Sie finden den Umstand, dass auf der blauen Seite zwar Textbeiträge reduziert werden sollen, aber die Videobeiträge mehr als verdoppelt werden, aus Sicht eines Bewegtbild-Mitbewerbers gelungen?
Wir wollen den ORF nicht inhaltlich beschränken, sondern die Wettbewerbssituation auflockern. Dazu muss man sich den Werbebereich anschauen. Der ORF ist ja durch die Haushaltsabgabe jetzt stark abgesichert. Das sollte man in der Begutachtungsfrist noch einbringen.
Die angedachten Werbebeschränkungen - die Rede ist von rund 25 Millionen Euro für Online und Radio - reichen Ihnen da nicht?
Nein, Fernsehen muss hier in jedem Fall mitbedacht werden. 25 bis 30 Millionen Euro sind aber sicher eine Größenordnung, an der man sich orientieren kann.
Der Aufschrei bei den Verlegern ist angesichts der geplanten neuen Möglichkeiten für den ORF laut. Wurde mit dem Gesetz der gesamte Medienstandort mitgedacht?
Kein Kommentar.
Print ist tot?
Joyn ist ja ein gattungsübergreifendes Produkt. Da können sich auch die elektronischen Arme der Verlage wiederfinden, wir haben ja auch krone.tv und Kurier TV mit dabei. Wir wollen möglichst viele Audio- und Bewegtbildinhalte österreichischer Medienunternehmen integrieren.
Ihr Mutterhaus hat schlechte Zahlen vorgelegt und fährt jetzt einen harten Sparkurs. Inwiefern wird das die Österreich-Tochter und den Joyn-Start beeinflussen?
Alle Unternehmen in unserer Branche werden sparen und den Gürtel enger schnallen müssen. Wer sich am Markt finanzieren muss, hat Gegenwind. Deshalb müssen wir antizyklisch investieren - siehe Joyn - und weniger ausgeben als bisher. Bei uns wird das alle Bereiche umfassen, der Fokus wird auf den Sachkosten liegen.
Sie haben in Ihrer Karriere acht P7S1-Chefs überlebt. Wie geht das?
Weil in Deutschland die Konkurrenzsituation zu RTL doch härter ist. Wir haben jedenfalls so viel Freiraum, dass wir unternehmerisch arbeiten können, bekommen gleichzeitig immer Unterstützung aus München, wenn wir sie brauchen.
Eine Tätigkeit bei der Konzernmutter hätte Sie nie interessiert?

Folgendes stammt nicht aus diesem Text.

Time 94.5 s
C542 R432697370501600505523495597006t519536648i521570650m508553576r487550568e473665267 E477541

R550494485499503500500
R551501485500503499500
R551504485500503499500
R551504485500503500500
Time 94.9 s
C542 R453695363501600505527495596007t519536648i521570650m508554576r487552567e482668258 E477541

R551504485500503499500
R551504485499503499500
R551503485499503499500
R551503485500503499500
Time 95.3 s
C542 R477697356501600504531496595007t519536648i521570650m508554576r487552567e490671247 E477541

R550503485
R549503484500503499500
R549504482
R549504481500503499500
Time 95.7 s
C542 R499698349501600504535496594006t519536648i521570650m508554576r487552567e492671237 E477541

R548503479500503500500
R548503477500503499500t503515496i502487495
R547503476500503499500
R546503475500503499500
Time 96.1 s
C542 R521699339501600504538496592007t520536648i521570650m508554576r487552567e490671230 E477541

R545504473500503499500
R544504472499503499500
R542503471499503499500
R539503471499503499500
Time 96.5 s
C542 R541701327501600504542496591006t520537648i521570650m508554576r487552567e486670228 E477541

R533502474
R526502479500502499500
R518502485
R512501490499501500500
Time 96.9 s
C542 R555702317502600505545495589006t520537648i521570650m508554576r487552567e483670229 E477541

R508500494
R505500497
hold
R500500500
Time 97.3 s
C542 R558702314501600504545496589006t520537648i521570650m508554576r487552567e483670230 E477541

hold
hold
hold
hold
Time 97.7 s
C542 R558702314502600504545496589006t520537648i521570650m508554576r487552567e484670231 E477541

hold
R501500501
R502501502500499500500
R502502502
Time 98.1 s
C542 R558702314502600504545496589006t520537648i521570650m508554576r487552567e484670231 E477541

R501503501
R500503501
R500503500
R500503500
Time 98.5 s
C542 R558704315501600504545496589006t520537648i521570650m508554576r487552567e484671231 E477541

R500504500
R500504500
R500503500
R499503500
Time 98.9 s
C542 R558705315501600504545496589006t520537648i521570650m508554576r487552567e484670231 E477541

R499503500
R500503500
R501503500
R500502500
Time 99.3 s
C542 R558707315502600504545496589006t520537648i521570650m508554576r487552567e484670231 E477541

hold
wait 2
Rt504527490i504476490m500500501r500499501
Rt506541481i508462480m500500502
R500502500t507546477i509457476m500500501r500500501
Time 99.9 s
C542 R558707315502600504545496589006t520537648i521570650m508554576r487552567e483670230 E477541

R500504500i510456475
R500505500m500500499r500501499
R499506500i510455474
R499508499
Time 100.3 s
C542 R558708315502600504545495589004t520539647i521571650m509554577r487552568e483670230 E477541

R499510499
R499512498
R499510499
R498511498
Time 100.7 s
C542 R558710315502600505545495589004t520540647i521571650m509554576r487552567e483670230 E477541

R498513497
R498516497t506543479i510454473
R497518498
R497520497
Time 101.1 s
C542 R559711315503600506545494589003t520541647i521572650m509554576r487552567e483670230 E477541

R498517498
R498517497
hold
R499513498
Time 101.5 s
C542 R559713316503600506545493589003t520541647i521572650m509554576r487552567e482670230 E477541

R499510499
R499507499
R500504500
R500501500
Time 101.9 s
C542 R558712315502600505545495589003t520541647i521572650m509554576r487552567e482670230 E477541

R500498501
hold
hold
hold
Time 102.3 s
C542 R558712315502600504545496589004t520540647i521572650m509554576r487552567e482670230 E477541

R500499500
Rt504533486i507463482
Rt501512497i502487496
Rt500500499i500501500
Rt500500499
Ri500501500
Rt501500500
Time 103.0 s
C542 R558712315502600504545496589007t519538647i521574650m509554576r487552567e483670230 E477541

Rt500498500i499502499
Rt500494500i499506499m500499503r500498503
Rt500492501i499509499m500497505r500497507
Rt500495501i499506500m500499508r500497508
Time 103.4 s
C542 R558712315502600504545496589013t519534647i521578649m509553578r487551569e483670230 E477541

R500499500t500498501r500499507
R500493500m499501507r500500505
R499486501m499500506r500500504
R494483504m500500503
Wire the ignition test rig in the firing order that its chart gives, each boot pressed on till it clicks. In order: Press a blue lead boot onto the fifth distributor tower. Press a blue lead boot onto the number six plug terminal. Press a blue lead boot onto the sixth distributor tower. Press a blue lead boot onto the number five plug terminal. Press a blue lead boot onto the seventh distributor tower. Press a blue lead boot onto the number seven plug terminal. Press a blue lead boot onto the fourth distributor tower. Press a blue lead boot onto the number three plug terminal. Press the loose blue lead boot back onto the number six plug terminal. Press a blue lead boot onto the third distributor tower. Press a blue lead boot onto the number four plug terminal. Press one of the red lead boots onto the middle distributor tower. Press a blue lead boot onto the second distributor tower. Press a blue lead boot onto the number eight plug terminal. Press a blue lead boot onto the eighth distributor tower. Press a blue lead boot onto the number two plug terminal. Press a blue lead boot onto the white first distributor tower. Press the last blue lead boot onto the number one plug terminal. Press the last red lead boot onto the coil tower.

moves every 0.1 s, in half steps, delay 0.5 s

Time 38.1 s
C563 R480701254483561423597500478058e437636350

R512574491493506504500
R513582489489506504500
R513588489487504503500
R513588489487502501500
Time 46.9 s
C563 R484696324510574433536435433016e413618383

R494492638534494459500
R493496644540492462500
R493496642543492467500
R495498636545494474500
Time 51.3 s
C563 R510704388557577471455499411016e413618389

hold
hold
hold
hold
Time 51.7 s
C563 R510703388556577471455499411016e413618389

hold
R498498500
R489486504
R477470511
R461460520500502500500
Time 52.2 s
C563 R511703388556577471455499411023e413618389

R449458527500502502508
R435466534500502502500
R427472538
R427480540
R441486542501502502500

Ich bin sehr froh in Österreich, es ist sehr schön, den österreichischen Medienmarkt zu entwickeln und immer wieder nach Deutschland reisen zu dürfen.
ZUR PERSON
Markus Breitenecker, Jahrgang 1968, ist seit 25 Jahren Chef der Aktivitäten von ProSieben und Sat.1 in Österreich. Gestartet als reiner Werbevermarkter, gehören zur Gruppe heute auch die Sender Puls 4, ATV und ATV 2 sowie Puls 24. Breitenecker hat das 4Gamechangers-Festival gegründet, das 2023 vom 15. bis 17. Mai in der Wiener Marx halle stattfand.
4Gamechangers 2023
Persönlichkeiten am Digitalfestival in der Marx Halle vom 15. bis 17.5.2023
- PIONIERE. Am Eröffnungstag (15.5.) ging es um große Digitalthemen wie ChatGPT, Web3 und Start-up-Finanzierung.
- VISIONÄR. Leckerbissen für Metaverse-Fans: Yat Siu, Gründer von Animoca Brands mit Wiener Wurzeln, trat am 15.5. abends auf.
- CHARAKTERFRAUEN. Amal Clooney und die drei Friedensnobelpreisträgerinnen Jody Williams, Shirin Ebadi und Nadia Murad am 17.5.
- ACTS. Aftershow is King: Wanda am 15.5., Mathea am 16.5. und die Sportfreunde Stiller am 17.5.
Das Interview ist der trend.PREMIUM Ausgabe vom 12. Mai 2023 entnommen.